Мнение по самой своей сущности укоренено в эмоциях людей и состоит в прямой связи с действием. Поскольку оно выступает посредником между страстями и решением о поступке, Платон и его бесчисленные последователи считали, что оно опасно для политики. Мнение – это диспозиция нашего разума, которая заставляет нас смотреть на одни и те же вещи с разных точек зрения, осложняя познание истины этих вещей, поскольку чаще всего одни и те же вещи «окажутся в каком-то отношении прекрасными и в каком-то безобразными»[76]. Мнимое, следовательно, легко соединяется (прежде всего, философами) с предубеждениями и предрассудками; оно представляет собой «то, что колеблется в этом промежутке, улавливается промежуточной способностью»; это иррациональная область «неустановок», которой должно сопротивляться правление, опираясь на независимый класс экспертов или компетентные совещательные комиссии[77]. Мнимое невозможно исправить, как нельзя его и отобразить в истинном виде, а когда оно укореняется в народной культуре, то приобретает характер естественной данности, наделенной авторитетом нормы[78]. Мнение по этой причине может стать невидимым авторитетом («ярмом», если использовать термин Токвиля), которое заставляет людей нечто делать или от чего-то воздерживаться, поскольку на них действует сила принуждения, исходящая, как кажется, из них самих, от их предков и традиций[79]. Мнение делает людей одновременно деятелями и жертвами; оно создает конформизм или же, напротив, отказ от него, уклонение от форума и движение по «спирали молчания»[80]. Например, Марк Туллий Цицерон мыслил добродетели не столько качествами индивида, сколько качествами укорененного в обществе человека, которого формирует образование, вырабатывая в нем поведенческие привычки, о которых судят и которые оценивают другие люди[81]. Следовательно, репутация или отражение одной самости в сознании других, честь или наше желание соответствовать тому, что другие считают желательным, пристойным или правильным, – вот что превращает мнение в источник нового суверенитета, который соответствует характеру народного правления и может создать почву для новой формы деспотического господства, как доказывали Милль и Токвиль.

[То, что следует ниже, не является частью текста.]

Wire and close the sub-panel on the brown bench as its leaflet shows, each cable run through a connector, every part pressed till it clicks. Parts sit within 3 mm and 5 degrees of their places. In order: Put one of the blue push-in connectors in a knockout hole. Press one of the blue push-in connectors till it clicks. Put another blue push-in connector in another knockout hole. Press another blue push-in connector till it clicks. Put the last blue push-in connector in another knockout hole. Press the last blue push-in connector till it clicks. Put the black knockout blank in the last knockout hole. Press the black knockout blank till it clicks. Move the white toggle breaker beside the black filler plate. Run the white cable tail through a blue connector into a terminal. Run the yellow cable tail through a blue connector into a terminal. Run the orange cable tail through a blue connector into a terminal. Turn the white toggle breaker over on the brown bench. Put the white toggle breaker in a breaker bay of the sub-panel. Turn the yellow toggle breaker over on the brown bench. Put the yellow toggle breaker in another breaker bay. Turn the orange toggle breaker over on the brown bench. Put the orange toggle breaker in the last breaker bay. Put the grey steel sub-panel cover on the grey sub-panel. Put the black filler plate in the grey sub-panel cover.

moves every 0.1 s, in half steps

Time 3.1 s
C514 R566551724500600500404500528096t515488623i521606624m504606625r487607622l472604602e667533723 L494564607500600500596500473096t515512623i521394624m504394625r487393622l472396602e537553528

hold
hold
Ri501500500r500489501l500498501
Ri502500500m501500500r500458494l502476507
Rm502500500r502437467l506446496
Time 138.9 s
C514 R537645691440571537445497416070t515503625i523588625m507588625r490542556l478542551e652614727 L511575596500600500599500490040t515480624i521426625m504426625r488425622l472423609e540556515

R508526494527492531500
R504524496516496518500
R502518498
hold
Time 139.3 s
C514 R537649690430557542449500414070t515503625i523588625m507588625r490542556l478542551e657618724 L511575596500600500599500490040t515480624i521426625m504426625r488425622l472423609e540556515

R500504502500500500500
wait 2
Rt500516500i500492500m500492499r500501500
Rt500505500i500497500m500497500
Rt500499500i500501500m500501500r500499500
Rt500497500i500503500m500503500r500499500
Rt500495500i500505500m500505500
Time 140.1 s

В целом мнение не может порождать истину, хотя оно может быть преодолено только истиной. И лишь просвещение рассеивает завесу предрассудков, которые представляются мнениями, повторение которых в течение какого-то времени привело к их сгущению и превращению в своеобразный осадок – именно так, как напластование, Парето будет определять тот набор мнений, который формирует всеобъемлющее повествование или идеологию. Поиск оснований вещей в области политики, а также философии и морали, требует достижения такого определения, которое схватывает «сами вещи, которые всегда одни и те же в каждом отношении»[82]. Очевидно, решения, относящиеся к вопросам правильности и неправильности, не могут быть предметом голосования, поэтому любители знания вряд ли могут быть любителями демократии. Как заметил Теренс Болл, авторитет, основанный на episteme, стирает различие между «обладать авторитетом» и «быть авторитетом», сводя первое ко второму[83]. Он связывает авторитет с качествами того или иного лица и отделяет его от институтов и процедур.